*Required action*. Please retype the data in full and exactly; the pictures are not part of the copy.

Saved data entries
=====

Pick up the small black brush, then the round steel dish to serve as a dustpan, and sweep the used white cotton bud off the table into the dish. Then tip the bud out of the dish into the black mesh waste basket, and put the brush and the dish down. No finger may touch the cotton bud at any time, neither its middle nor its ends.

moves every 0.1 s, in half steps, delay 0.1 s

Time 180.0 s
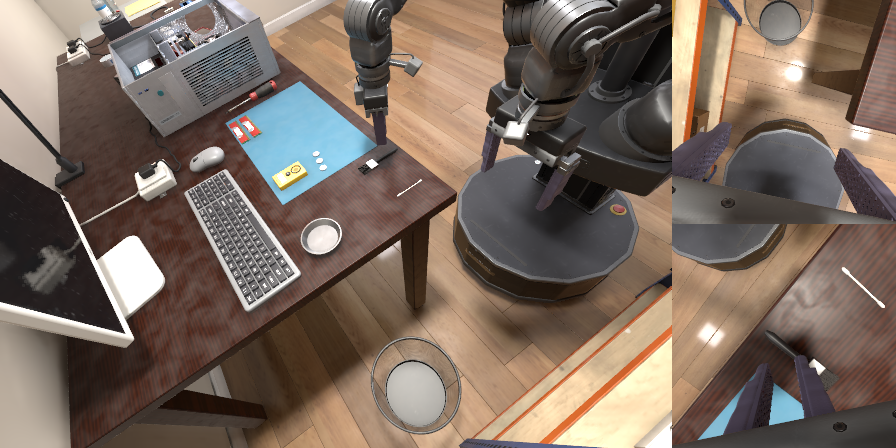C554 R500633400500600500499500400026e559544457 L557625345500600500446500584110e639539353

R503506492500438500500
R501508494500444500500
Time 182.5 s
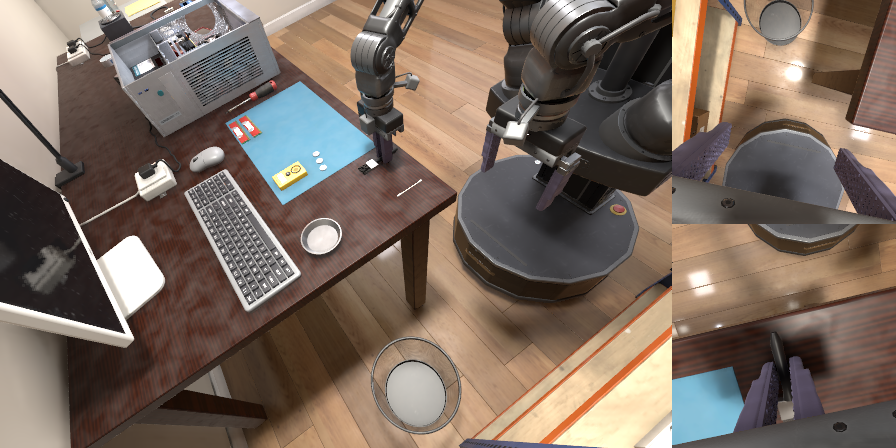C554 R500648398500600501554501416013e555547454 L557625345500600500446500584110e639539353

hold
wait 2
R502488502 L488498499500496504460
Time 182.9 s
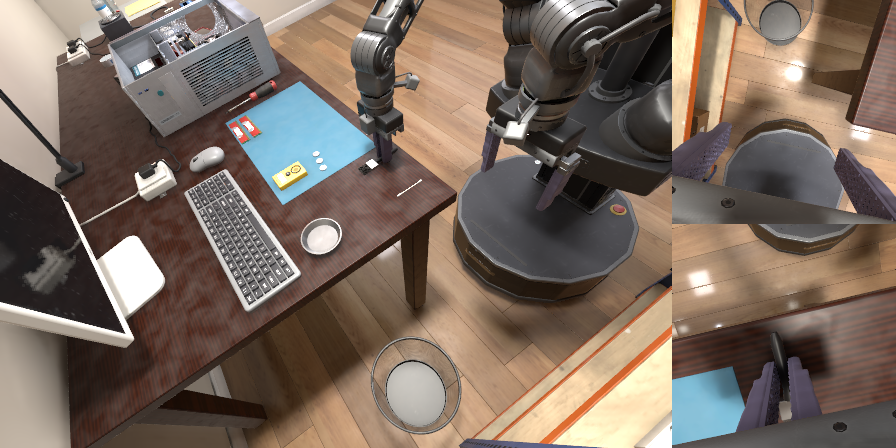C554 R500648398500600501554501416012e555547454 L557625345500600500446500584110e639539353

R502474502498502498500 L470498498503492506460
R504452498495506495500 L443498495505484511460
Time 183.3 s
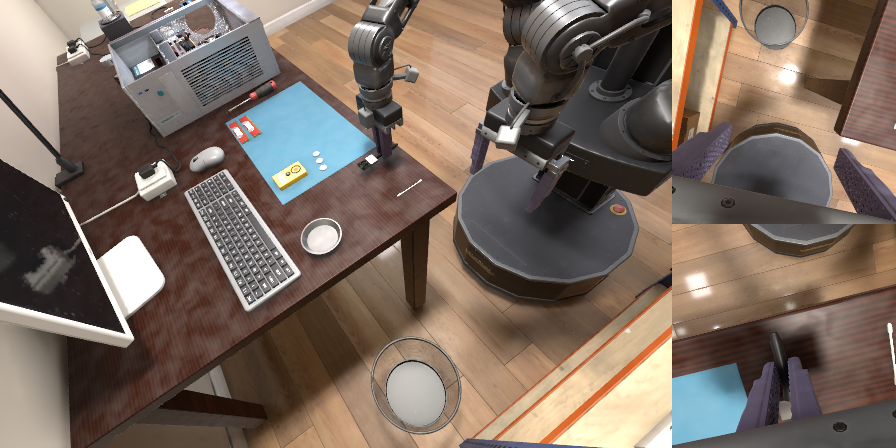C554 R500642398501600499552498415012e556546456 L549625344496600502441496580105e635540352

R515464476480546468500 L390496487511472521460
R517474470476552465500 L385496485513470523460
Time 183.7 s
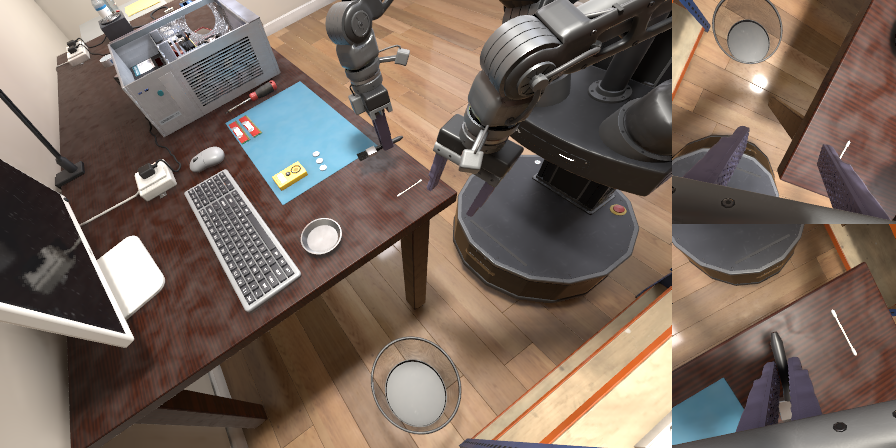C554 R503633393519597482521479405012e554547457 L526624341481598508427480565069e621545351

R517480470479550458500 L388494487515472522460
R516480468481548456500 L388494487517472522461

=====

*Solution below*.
Pick up the small black brush, then the round steel dish to serve as a dustpan, and sweep the used white cotton bud off the table into the dish. Then tip the bud out of the dish into the black mesh waste basket, and put the brush and the dish down. No finger may touch the cotton bud at any time, neither its middle nor its ends.

moves every 0.1 s, in half steps, delay 0.1 s

Time 180.0 s
C554 R500633400500600500499500400026e559544457 L557625345500600500446500584110e639539353

R503506492500438500500
R501508494500444500500
Time 182.5 s
C554 R500648398500600501554501416013e555547454 L557625345500600500446500584110e639539353

hold
wait 2
R502488502 L488498499500496504460
Time 182.9 s
C554 R500648398500600501554501416012e555547454 L557625345500600500446500584110e639539353

R502474502498502498500 L470498498503492506460
R504452498495506495500 L443498495505484511460
Time 183.3 s
C554 R500642398501600499552498415012e556546456 L549625344496600502441496580105e635540352

R515464476480546468500 L390496487511472521460
R517474470476552465500 L385496485513470523460
Time 183.7 s
C554 R503633393519597482521479405012e554547457 L526624341481598508427480565069e621545351

R517480470479550458500 L388494487515472522460
R516480468481548456500 L388494487517472522461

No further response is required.